This article is for informational purposes only, not medical advice. Consult your healthcare provider for personalized guidance.
What exercise should you choose to keep blood sugar in check?

Exercise is a powerful tool for managing blood sugar, especially for people with diabetes. But with so many options: —walking, weightlifting, or high-intensity workouts—choosing the right one can feel overwhelming. This blog breaks down how different exercises affect your blood sugar, offering clear guidance based on scientific research to help you pick the best fit for keeping your levels in check.


Main type of exercise

  • Aerobic Exercises: Think walking, running, cycling, or swimming. These get your heart pumping and can lower blood sugar during and after activity by improving insulin sensitivity. A study in Diabetes Care found moderate-intensity aerobic exercise helps reduce blood sugar in type 2 diabetes.
  • Resistance Exercises: These include weightlifting and bodyweight moves, building muscle mass which uses more glucose. Research in the British Journal of Sports Medicine shows resistance training can lower HbA1c levels, improving long-term blood sugar control.
  • High-Intensity Interval Training (HIIT): Short bursts of intense exercise followed by rest, like sprinting then walking.
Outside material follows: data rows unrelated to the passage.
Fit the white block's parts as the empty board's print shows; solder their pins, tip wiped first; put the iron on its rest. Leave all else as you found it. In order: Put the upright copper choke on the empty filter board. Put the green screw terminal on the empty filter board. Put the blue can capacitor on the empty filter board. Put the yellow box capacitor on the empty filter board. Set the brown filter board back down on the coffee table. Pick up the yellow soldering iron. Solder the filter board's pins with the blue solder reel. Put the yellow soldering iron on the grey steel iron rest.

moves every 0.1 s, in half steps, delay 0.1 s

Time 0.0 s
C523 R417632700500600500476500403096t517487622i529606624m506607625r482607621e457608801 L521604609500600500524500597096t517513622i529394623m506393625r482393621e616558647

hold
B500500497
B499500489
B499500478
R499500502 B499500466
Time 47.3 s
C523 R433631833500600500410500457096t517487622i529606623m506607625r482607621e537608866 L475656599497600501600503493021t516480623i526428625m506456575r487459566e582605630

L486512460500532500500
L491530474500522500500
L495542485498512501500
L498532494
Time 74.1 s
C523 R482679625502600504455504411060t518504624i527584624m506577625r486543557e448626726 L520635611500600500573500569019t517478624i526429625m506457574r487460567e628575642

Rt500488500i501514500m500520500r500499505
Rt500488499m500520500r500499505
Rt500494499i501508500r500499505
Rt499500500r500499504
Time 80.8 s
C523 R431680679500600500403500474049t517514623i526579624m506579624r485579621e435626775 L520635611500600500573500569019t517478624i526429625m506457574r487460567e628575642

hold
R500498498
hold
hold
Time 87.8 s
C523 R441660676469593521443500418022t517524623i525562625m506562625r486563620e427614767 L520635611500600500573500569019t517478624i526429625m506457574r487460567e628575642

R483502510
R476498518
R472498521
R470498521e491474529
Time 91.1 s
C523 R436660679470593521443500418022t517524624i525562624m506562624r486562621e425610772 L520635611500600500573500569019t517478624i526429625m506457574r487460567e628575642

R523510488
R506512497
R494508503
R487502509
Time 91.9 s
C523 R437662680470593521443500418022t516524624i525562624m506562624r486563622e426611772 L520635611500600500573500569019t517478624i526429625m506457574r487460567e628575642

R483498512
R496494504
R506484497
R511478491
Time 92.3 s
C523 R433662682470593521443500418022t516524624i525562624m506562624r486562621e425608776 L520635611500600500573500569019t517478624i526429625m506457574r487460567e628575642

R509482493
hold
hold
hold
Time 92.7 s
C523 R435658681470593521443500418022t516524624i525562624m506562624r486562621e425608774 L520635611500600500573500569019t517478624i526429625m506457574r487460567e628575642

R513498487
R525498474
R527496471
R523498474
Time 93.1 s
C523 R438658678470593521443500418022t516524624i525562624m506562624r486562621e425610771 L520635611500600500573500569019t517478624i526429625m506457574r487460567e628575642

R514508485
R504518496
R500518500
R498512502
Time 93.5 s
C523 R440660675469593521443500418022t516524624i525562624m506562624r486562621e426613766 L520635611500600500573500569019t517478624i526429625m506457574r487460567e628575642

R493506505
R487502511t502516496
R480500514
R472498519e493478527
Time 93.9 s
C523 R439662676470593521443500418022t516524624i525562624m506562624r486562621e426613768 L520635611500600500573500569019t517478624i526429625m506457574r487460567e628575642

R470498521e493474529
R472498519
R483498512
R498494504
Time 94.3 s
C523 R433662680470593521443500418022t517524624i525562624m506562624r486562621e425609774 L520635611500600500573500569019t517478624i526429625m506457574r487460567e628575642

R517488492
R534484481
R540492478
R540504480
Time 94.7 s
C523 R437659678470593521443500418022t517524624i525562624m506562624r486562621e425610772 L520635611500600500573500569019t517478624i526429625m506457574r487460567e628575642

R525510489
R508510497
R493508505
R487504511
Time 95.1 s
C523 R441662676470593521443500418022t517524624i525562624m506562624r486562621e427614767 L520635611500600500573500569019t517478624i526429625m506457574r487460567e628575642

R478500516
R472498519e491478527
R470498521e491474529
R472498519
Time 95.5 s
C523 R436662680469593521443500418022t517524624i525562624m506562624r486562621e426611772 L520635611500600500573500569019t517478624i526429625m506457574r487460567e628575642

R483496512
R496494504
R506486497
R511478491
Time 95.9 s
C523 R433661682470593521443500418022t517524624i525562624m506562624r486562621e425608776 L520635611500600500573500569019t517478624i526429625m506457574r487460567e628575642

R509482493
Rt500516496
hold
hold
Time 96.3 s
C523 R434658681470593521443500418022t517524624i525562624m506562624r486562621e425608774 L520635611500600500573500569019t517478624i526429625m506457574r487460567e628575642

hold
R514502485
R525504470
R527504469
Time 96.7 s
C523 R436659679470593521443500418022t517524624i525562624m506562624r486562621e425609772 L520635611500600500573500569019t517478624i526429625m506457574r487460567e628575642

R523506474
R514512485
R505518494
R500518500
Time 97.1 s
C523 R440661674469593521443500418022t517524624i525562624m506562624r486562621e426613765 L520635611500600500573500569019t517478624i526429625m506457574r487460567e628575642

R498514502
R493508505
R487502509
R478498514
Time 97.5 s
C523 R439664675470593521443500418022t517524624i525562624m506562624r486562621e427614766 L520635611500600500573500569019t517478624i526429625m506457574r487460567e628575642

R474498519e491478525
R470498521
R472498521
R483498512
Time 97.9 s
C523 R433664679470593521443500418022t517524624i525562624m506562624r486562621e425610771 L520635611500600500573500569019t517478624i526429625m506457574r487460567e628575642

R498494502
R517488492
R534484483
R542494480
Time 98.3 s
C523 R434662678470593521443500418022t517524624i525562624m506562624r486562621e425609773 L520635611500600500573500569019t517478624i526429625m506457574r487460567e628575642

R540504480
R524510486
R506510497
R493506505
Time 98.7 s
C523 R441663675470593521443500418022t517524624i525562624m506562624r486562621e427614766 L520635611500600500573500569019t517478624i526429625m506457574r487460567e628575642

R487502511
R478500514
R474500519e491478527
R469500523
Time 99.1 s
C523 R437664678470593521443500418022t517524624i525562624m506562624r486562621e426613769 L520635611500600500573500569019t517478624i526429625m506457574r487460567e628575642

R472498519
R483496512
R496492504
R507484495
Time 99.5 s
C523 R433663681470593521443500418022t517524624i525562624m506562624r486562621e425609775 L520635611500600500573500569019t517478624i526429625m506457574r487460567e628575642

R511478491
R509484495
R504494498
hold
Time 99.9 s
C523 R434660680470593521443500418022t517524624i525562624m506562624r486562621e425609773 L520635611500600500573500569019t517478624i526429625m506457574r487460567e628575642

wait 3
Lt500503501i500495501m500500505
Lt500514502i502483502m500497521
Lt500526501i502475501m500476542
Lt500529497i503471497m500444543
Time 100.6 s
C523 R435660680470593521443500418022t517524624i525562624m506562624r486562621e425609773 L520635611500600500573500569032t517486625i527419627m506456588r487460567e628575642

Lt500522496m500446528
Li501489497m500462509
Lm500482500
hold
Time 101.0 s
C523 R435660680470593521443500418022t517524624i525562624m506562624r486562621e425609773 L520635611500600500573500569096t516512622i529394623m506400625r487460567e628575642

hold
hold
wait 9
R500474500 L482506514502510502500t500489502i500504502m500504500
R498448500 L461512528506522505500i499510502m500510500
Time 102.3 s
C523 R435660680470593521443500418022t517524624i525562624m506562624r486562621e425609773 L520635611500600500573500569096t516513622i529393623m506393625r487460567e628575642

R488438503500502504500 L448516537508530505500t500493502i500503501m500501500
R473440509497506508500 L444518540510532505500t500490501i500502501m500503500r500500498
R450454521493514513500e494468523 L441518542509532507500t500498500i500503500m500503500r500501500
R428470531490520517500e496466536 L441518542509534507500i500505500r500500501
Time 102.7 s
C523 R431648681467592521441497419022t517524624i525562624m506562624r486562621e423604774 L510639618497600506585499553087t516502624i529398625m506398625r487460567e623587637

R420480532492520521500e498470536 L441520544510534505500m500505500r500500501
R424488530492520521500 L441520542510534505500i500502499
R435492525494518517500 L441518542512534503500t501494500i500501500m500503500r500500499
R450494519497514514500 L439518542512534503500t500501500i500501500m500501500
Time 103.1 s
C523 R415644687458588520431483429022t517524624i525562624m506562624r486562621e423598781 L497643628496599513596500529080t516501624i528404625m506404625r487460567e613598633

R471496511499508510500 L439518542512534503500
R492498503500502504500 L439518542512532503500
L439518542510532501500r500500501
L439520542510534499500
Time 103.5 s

A review in Sports Medicine suggests HIIT can improve glucose control, potentially more efficiently than steady aerobic workouts.


Intensity and Duration

The American Diabetes Association (ADA) recommends a mix of both aerobic and resistance exercises for best results. Aim for at least 150 minutes of moderate aerobic exercise weekly, spread over at least three days, with no more than two days without activity. Add resistance training at least twice a week, focusing on major muscle groups.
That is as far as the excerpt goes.